Speaker
The micro:bit v2 comes with a built-in speaker, which means we can play sounds, tones, and even simple melodies without connecting any extra hardware. The speaker is wired internally to one of the GPIO pins, and by sending the right signals through software, we can make it produce different pitches.

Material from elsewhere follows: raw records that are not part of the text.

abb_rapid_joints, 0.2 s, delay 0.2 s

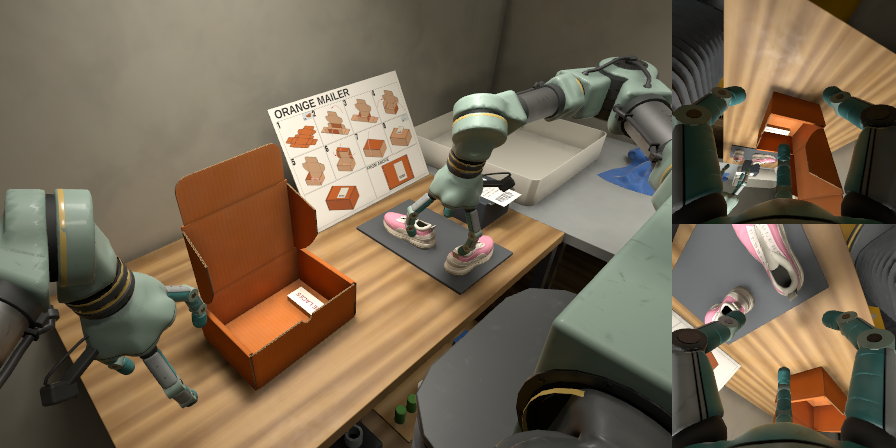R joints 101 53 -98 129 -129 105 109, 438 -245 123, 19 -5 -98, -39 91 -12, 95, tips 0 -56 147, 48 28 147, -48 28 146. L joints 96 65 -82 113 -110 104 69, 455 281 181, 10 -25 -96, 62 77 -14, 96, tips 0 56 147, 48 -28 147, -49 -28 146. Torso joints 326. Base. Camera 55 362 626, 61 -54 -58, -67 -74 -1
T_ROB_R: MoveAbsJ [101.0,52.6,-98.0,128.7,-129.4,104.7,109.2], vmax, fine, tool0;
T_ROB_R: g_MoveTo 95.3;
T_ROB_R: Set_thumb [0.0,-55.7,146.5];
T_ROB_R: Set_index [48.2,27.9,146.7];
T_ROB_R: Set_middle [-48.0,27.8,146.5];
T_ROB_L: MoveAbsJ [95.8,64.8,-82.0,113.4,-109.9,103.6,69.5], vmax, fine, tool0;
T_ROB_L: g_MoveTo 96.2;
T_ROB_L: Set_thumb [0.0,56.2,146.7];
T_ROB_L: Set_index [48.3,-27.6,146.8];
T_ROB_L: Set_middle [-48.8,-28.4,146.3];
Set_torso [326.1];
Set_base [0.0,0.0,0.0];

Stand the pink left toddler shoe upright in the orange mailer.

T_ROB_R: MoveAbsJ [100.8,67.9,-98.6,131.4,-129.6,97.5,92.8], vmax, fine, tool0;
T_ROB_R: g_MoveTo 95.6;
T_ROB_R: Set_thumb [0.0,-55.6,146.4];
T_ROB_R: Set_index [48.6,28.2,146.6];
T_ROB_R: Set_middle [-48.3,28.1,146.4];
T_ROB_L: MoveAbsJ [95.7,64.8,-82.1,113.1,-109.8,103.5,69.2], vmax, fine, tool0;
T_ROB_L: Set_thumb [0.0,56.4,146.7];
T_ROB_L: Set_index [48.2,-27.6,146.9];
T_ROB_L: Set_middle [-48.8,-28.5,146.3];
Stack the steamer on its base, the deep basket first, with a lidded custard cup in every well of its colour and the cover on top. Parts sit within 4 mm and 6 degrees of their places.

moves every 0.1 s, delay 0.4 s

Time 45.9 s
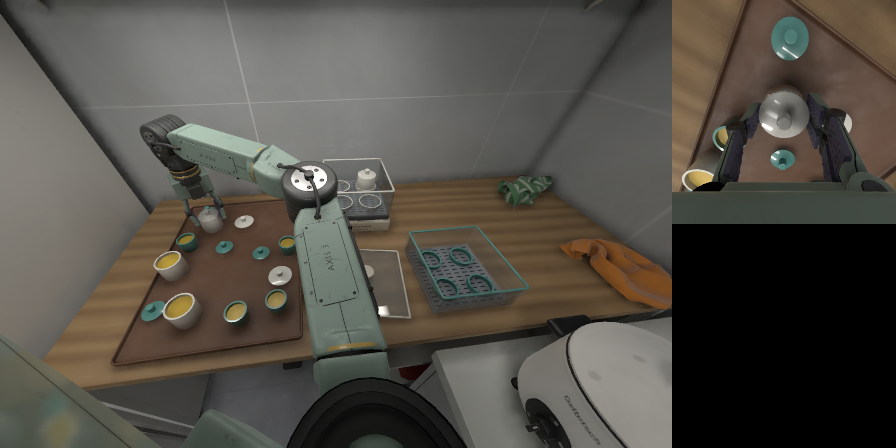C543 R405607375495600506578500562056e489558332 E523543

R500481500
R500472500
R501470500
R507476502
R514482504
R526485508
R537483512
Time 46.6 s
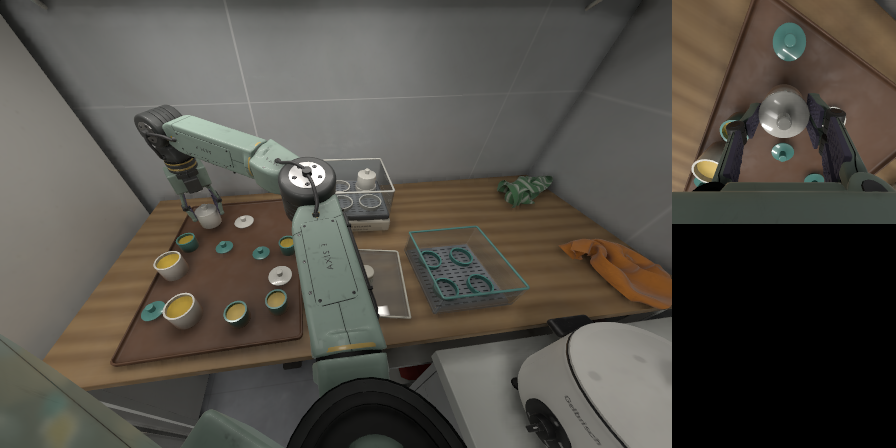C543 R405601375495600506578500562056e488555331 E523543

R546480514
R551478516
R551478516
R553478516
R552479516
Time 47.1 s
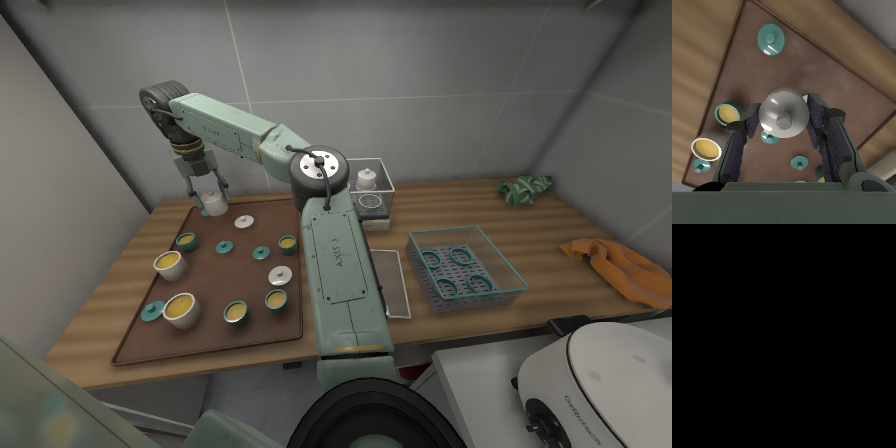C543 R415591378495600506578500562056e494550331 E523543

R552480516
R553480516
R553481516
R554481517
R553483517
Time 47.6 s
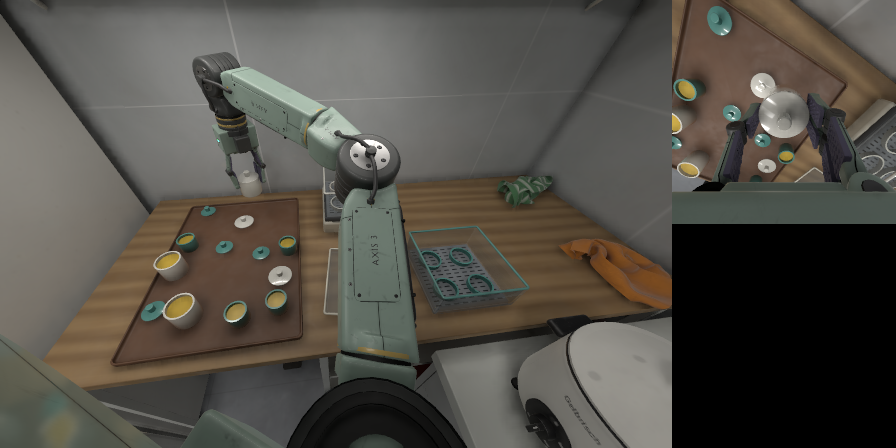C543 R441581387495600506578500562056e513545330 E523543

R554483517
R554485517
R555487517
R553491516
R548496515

Using the microbit-bsp API
The microbit-bsp
crate makes it easy to use the speaker. It gives us a high-level API that handles all the low-level details for us. Behind the scenes, it uses something called PWM (Pulse-Width Modulation) to generate tones. Don't worry about what PWM is just yet; we'll get into that in a later chapter. For now, we'll just use the API.
Example Code
This example is taken from the official GitHub repository of the microbit-bsp crate. It plays a simple tune using the built-in speaker. The crate provides a helper enum like NamedPitch, where each variant represents a musical note. This makes it easy to define your own custom tunes using familiar note names.

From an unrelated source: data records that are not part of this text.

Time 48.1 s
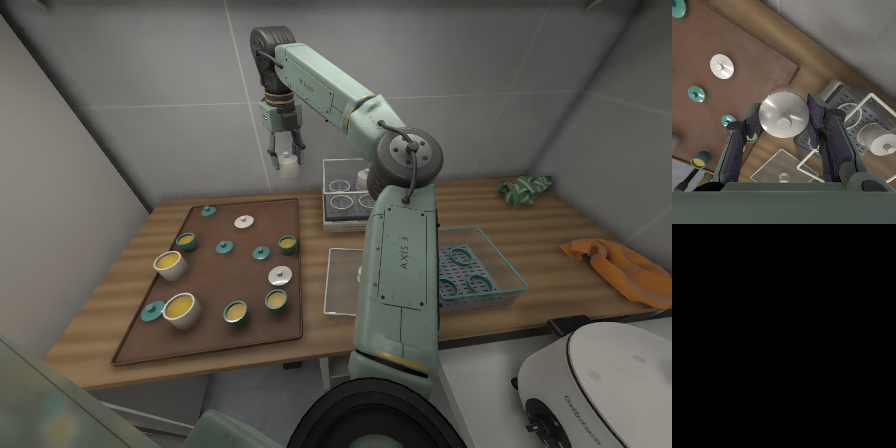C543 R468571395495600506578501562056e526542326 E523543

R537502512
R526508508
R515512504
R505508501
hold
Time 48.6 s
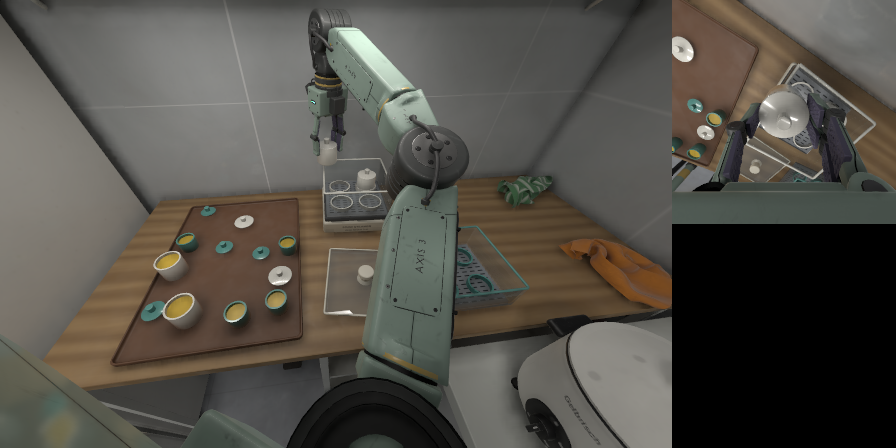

#![no_std] #![no_main] use embassy_executor::Spawner; use embassy_time::Timer; use microbit_bsp::{ embassy_nrf::pwm::SimplePwm, speaker::{NamedPitch, Note, PwmSpeaker}, Microbit, }; use {defmt_rtt as _, panic_probe as _}; const TUNE: [(NamedPitch, u32); 18] = { #[allow(clippy::enum_glob_use)] use NamedPitch::*; [ (D4, 1), (DS4, 1), (E4, 1), (C5, 2), (E4, 1), (C5, 2), (E4, 1), (C5, 3), (C4, 1), (D4, 1), (DS4, 1), (E4, 1), (C4, 1), (D4, 1), (E4, 2), (B4, 1), (D5, 2), (C4, 4), ] }; #[embassy_executor::main] async fn main(_s: Spawner) { let board = Microbit::default(); defmt::info!("Application started!"); let mut speaker = PwmSpeaker::new(SimplePwm::new_1ch(board.pwm0, board.speaker)); loop { defmt::info!("Playing tune!"); for (pitch, ticks) in TUNE { speaker.play(&Note(pitch.into(), 200 * ticks)).await; } Timer::after_secs(5).await; } }
Here, it loops through each pitch defined in the TUNE array and plays it for a given number of ticks. The duration is just ticks * 200 milliseconds. So if a note has ticks = 2, it plays for 400 ms.